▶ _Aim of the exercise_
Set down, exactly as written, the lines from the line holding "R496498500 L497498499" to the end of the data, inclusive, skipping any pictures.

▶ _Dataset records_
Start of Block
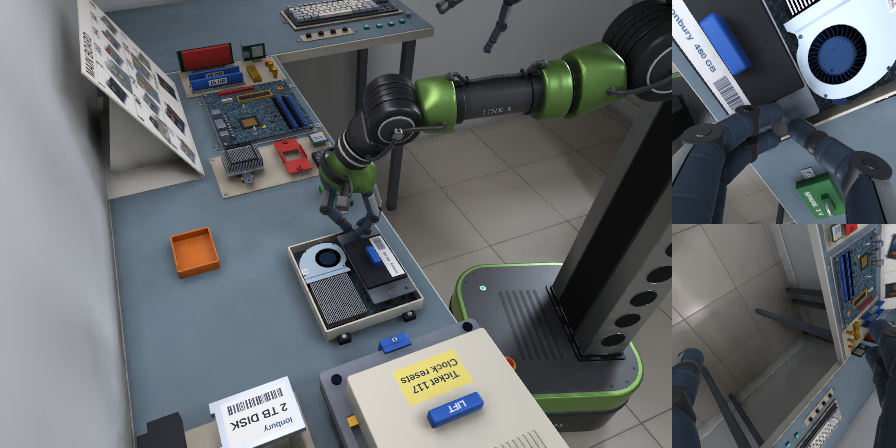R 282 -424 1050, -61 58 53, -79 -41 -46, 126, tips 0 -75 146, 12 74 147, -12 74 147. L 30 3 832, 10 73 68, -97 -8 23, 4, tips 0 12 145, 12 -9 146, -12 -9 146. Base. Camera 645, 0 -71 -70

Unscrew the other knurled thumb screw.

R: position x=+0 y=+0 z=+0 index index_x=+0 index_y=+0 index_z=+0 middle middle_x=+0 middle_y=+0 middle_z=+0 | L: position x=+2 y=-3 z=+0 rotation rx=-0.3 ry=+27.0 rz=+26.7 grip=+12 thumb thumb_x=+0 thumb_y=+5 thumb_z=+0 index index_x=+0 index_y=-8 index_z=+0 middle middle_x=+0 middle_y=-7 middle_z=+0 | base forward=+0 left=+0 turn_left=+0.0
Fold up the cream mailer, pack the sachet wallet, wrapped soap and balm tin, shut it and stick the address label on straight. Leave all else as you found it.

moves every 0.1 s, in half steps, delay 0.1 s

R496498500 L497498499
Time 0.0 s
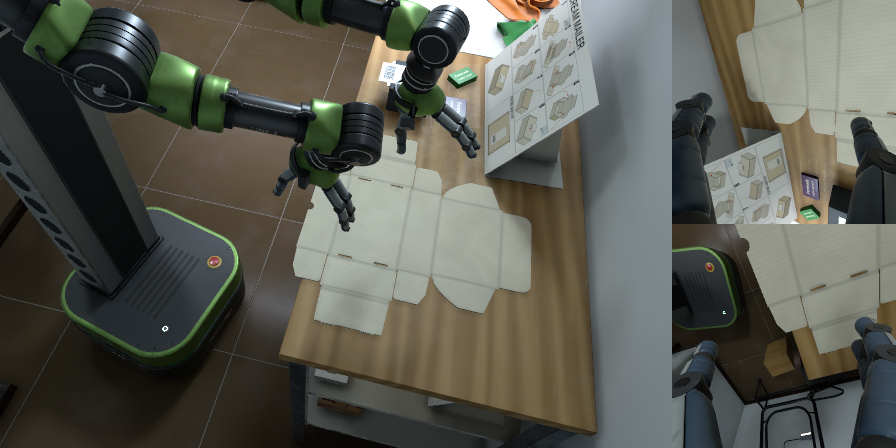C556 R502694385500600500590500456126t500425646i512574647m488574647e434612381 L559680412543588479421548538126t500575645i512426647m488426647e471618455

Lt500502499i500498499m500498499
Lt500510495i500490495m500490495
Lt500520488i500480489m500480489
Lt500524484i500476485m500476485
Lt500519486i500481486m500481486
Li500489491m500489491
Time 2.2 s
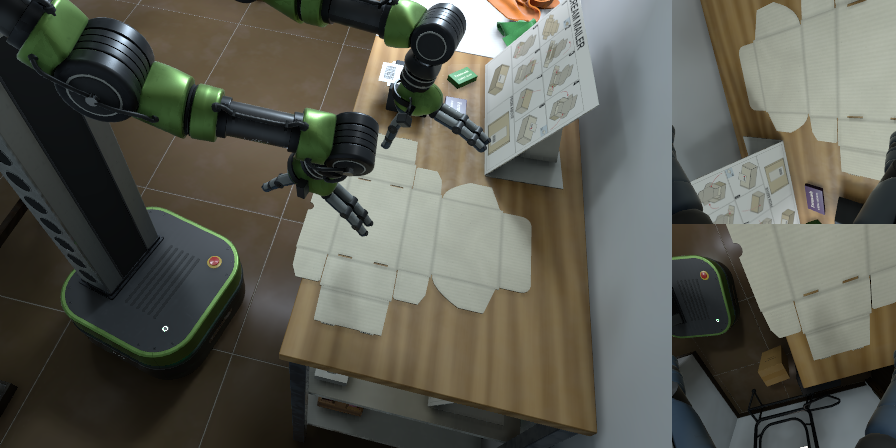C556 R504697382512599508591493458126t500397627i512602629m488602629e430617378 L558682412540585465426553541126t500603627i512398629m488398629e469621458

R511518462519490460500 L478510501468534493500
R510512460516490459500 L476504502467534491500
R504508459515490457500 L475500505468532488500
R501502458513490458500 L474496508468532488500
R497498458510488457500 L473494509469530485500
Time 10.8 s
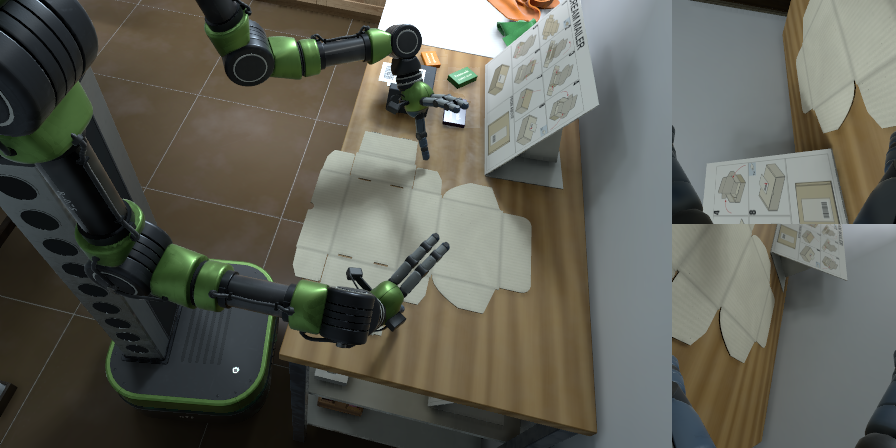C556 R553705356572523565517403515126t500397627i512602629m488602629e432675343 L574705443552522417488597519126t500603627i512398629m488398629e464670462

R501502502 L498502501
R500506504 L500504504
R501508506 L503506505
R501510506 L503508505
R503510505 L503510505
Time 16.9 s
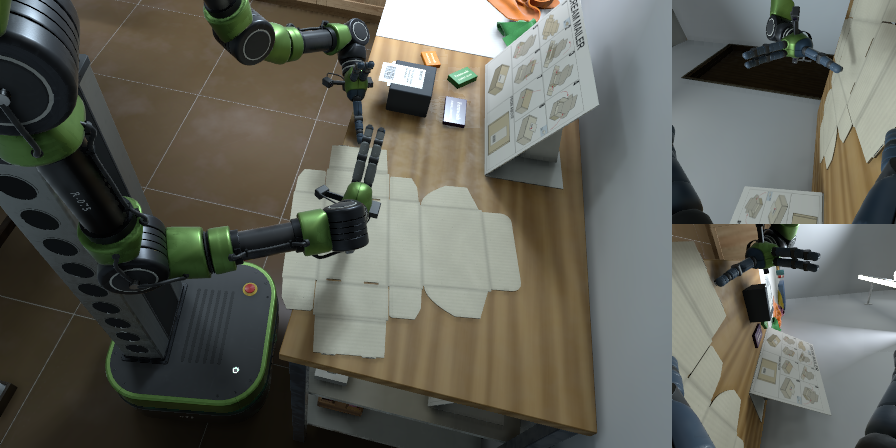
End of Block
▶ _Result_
R496498500 L497498499
Time 0.0 s
C556 R502694385500600500590500456126t500425646i512574647m488574647e434612381 L559680412543588479421548538126t500575645i512426647m488426647e471618455

Lt500502499i500498499m500498499
Lt500510495i500490495m500490495
Lt500520488i500480489m500480489
Lt500524484i500476485m500476485
Lt500519486i500481486m500481486
Li500489491m500489491
Time 2.2 s
C556 R504697382512599508591493458126t500397627i512602629m488602629e430617378 L558682412540585465426553541126t500603627i512398629m488398629e469621458

R511518462519490460500 L478510501468534493500
R510512460516490459500 L476504502467534491500
R504508459515490457500 L475500505468532488500
R501502458513490458500 L474496508468532488500
R497498458510488457500 L473494509469530485500
Time 10.8 s
C556 R553705356572523565517403515126t500397627i512602629m488602629e432675343 L574705443552522417488597519126t500603627i512398629m488398629e464670462

R501502502 L498502501
R500506504 L500504504
R501508506 L503506505
R501510506 L503508505
R503510505 L503510505
Time 16.9 s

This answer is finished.